Montessori: Ages 3-5

MONTESSORI 3-6 (AGES 3, 4 AND 5)


Our preschool and kindergarten curriculum, inspired by Maria Montessori and Sofia Cavalletti's Catechesis of the Good Shepherd, provides a systematic and orderly framework for learning in the earliest years. By means of experiential learning, children at Holy Family Cathedral School discover freedom in truth by experiencing directly the simple truths of the world around them. Rocks are hard. Water is wet. Fragile things break.
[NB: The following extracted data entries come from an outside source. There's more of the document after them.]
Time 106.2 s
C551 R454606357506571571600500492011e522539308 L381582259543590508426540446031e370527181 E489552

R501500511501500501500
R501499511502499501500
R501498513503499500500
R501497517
Enduring things endure.


Maria Montessori’s methods emphasize the importance of order, the place of discovery in the process of learning, the dignity of the child and the world of created things, and whatever in reality is really real—wood and stone, and above all authentic praise for genuine accomplishment. All of these methods are in service to an intuitive and implicit initial catechesis in nature, complemented in religious instruction by Catechesis of the Good Shepherd.


One might wonder, "How does the Montessori Method 'fit' with classical education?" As Plato has written, “No enforced study abides in the soul.” Like the Montessori Method, classical education aims above all to allow children to explore truth and reality through experience. The "work" of the Montessori classroom therefore eventually gives way to dialogue beginning in First Grade. Dialogue is then the chief mode of learning for all the years that follow.
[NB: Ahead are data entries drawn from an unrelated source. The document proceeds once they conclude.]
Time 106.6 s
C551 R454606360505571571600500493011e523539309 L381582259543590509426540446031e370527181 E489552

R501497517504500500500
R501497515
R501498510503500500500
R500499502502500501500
St. Thomas Aquinas has written that “the first things perceived by the intellect are being and essence” (cf. On Being and Essence). Thomas was of course writing about infants and especially newborns: seeing mom for the first time, a child know that mom is (being) and that mom is unlike anything else (essence). The preschool curriculum at Holy Family Cathedral School begins with this crucial insight and builds upon it in preparation for the child’s initial study of grammar and arithmetic, their “first steps” along the seven “ways” of the liberal arts.